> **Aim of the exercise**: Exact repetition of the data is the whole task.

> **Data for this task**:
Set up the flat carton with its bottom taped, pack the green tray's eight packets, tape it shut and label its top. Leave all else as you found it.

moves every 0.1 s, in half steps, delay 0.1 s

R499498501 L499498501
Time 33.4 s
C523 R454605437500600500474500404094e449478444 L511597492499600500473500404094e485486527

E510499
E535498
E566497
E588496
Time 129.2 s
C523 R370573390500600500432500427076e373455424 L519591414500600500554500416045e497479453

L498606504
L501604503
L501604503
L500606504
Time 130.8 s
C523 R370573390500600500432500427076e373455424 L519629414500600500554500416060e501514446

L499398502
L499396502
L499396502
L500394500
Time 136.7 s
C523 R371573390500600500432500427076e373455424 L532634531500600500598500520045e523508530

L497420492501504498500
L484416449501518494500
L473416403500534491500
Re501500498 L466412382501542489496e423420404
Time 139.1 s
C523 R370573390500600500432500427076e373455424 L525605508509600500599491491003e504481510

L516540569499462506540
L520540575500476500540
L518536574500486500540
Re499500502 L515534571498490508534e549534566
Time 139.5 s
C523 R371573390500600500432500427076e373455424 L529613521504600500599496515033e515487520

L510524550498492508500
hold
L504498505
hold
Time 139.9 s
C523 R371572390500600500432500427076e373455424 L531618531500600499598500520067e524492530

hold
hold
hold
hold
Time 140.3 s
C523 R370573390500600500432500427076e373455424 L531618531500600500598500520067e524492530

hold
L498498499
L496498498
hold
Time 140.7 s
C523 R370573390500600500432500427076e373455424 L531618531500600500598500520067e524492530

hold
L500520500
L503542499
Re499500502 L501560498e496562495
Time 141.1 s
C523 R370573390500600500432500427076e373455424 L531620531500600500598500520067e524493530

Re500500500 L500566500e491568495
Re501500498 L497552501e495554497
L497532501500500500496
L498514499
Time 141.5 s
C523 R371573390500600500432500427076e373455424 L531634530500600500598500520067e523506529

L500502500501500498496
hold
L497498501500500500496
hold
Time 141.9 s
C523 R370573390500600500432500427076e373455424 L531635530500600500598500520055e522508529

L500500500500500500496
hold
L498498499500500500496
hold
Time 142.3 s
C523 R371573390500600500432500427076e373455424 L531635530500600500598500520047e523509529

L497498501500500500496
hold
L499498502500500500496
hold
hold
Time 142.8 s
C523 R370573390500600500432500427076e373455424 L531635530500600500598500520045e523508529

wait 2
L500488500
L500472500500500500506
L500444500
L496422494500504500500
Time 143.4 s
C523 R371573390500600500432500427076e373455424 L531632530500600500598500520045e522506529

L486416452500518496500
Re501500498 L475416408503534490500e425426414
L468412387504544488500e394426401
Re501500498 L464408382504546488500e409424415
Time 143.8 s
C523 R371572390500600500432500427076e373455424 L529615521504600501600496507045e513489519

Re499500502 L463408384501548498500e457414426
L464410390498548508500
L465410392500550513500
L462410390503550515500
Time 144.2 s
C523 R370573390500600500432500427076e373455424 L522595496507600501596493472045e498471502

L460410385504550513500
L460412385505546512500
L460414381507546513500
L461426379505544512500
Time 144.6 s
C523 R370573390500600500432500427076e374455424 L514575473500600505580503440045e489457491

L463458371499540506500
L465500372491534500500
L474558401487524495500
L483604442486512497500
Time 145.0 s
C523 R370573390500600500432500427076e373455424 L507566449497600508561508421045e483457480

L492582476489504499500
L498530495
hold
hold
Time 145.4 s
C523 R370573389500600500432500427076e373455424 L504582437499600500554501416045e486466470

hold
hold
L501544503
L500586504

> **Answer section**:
Set up the flat carton with its bottom taped, pack the green tray's eight packets, tape it shut and label its top. Leave all else as you found it.

moves every 0.1 s, in half steps, delay 0.1 s

R499498501 L499498501
Time 33.4 s
C523 R454605437500600500474500404094e449478444 L511597492499600500473500404094e485486527

E510499
E535498
E566497
E588496
Time 129.2 s
C523 R370573390500600500432500427076e373455424 L519591414500600500554500416045e497479453

L498606504
L501604503
L501604503
L500606504
Time 130.8 s
C523 R370573390500600500432500427076e373455424 L519629414500600500554500416060e501514446

L499398502
L499396502
L499396502
L500394500
Time 136.7 s
C523 R371573390500600500432500427076e373455424 L532634531500600500598500520045e523508530

L497420492501504498500
L484416449501518494500
L473416403500534491500
Re501500498 L466412382501542489496e423420404
Time 139.1 s
C523 R370573390500600500432500427076e373455424 L525605508509600500599491491003e504481510

L516540569499462506540
L520540575500476500540
L518536574500486500540
Re499500502 L515534571498490508534e549534566
Time 139.5 s
C523 R371573390500600500432500427076e373455424 L529613521504600500599496515033e515487520

L510524550498492508500
hold
L504498505
hold
Time 139.9 s
C523 R371572390500600500432500427076e373455424 L531618531500600499598500520067e524492530

hold
hold
hold
hold
Time 140.3 s
C523 R370573390500600500432500427076e373455424 L531618531500600500598500520067e524492530

hold
L498498499
L496498498
hold
Time 140.7 s
C523 R370573390500600500432500427076e373455424 L531618531500600500598500520067e524492530

hold
L500520500
L503542499
Re499500502 L501560498e496562495
Time 141.1 s
C523 R370573390500600500432500427076e373455424 L531620531500600500598500520067e524493530

Re500500500 L500566500e491568495
Re501500498 L497552501e495554497
L497532501500500500496
L498514499
Time 141.5 s
C523 R371573390500600500432500427076e373455424 L531634530500600500598500520067e523506529

L500502500501500498496
hold
L497498501500500500496
hold
Time 141.9 s
C523 R370573390500600500432500427076e373455424 L531635530500600500598500520055e522508529

L500500500500500500496
hold
L498498499500500500496
hold
Time 142.3 s
C523 R371573390500600500432500427076e373455424 L531635530500600500598500520047e523509529

L497498501500500500496
hold
L499498502500500500496
hold
hold
Time 142.8 s
C523 R370573390500600500432500427076e373455424 L531635530500600500598500520045e523508529

wait 2
L500488500
L500472500500500500506
L500444500
L496422494500504500500
Time 143.4 s
C523 R371573390500600500432500427076e373455424 L531632530500600500598500520045e522506529

L486416452500518496500
Re501500498 L475416408503534490500e425426414
L468412387504544488500e394426401
Re501500498 L464408382504546488500e409424415
Time 143.8 s
C523 R371572390500600500432500427076e373455424 L529615521504600501600496507045e513489519

Re499500502 L463408384501548498500e457414426
L464410390498548508500
L465410392500550513500
L462410390503550515500
Time 144.2 s
C523 R370573390500600500432500427076e373455424 L522595496507600501596493472045e498471502

L460410385504550513500
L460412385505546512500
L460414381507546513500
L461426379505544512500
Time 144.6 s
C523 R370573390500600500432500427076e374455424 L514575473500600505580503440045e489457491

L463458371499540506500
L465500372491534500500
L474558401487524495500
L483604442486512497500
Time 145.0 s
C523 R370573390500600500432500427076e373455424 L507566449497600508561508421045e483457480

L492582476489504499500
L498530495
hold
hold
Time 145.4 s
C523 R370573389500600500432500427076e373455424 L504582437499600500554501416045e486466470

hold
hold
L501544503
L500586504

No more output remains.